Single-Pass PCA of Large High-Dimensional Data

Authors: Wenjian Yu, Yu Gu, Jian Li, Shenghua Liu, Yaohang Li

IJCAI 2017 | Conference PDF | Archive PDF | Plain Text | LLM Run Details

Reproducibility Variable Result LLM Response
Research Type Experimental Experiments with synthetic and real data validate the algorithm s accuracy, which has orders of magnitude smaller error than an existing single-pass algorithm.

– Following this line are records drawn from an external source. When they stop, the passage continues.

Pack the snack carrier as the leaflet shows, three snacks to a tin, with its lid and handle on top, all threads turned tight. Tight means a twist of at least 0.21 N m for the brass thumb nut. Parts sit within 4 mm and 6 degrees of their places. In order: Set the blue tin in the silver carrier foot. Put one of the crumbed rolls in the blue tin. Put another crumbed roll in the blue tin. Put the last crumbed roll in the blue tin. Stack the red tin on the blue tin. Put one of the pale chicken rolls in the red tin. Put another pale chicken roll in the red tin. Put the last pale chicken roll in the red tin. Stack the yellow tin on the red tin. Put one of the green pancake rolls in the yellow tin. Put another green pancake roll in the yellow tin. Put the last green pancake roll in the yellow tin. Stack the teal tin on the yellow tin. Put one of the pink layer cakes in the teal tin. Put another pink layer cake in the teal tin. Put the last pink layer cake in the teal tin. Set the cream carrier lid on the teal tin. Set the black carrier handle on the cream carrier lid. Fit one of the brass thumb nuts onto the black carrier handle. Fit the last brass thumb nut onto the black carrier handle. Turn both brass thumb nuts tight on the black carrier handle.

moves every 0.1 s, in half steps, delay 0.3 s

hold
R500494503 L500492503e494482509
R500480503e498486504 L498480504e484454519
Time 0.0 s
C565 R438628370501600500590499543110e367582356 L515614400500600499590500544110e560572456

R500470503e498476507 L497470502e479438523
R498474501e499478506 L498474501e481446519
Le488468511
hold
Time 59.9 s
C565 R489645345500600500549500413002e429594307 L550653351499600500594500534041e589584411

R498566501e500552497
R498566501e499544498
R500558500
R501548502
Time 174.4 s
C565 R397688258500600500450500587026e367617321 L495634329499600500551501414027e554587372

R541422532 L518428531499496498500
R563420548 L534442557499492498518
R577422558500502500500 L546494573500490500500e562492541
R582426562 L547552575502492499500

Researcher Affiliation Academia Wenjian Yu, Yu Gu, Jian Li TNList, Dept. Computer Science & Tech., Tsinghua University, Beijing, China yu-wj@tsinghua.edu.cn; Shenghua Liu Inst. Computing Technology, Chinese Academy of Sciences, Beijing, China liushenghua@ict.ac.cn; Yaohang Li Dept. Computer Science, Old Dominion University, Norfolk, VA 23529, USA yaohang@cs.odu.edu
Pseudocode Yes Algorithm 1 Basic randomized scheme for truncated SVD; Algorithm 2 An existing single-pass algorithm; Algorithm 3 A pass-efficient blocked algorithm; Algorithm 4 A single-pass algorithm for computing PCA
Open Source Code Yes For reproducibility, we share the codes of the proposed algorithm and experimental data on https: //github.com/Wenjian Yu/r SVD-single-pass.

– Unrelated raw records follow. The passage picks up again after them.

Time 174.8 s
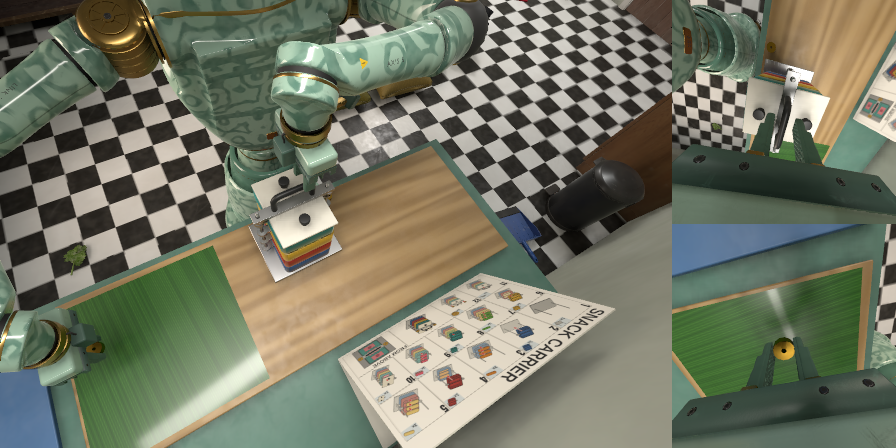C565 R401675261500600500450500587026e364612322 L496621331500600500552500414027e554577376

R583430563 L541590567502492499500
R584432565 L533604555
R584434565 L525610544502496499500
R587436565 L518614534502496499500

Open Datasets Yes Following [Halko et al., 2011a], we construct several large data using the unitary discrete cosine transform (command dct in Matlab). ... We apply the single-pass algorithm with k =50 to the matrix representing the images of faces from the FERET database [Phillips et al., 2000].
Dataset Splits No The paper describes the datasets used (synthetic, real, FERET) but does not provide specific details on how these datasets were split into training, validation, or test sets for reproducibility.
Hardware Specification Yes All experiments are carried out on a Linux server with two 12-core Intel Xeon E5-2630 CPUs (2.30 GHz), and 32 GB RAM.
Software Dependencies No The paper mentions software components like 'C with Open MP derivatives', 'MKL libraries', and 'LAPACK routines', but does not provide specific version numbers for these dependencies to ensure reproducible software environment.
Experiment Setup Yes In all experiments, the block size b = 10. ... The over-sampling parameter is set to 10 (i.e., l = 60). ... l in Algorithm 4 is set to 20 or 30.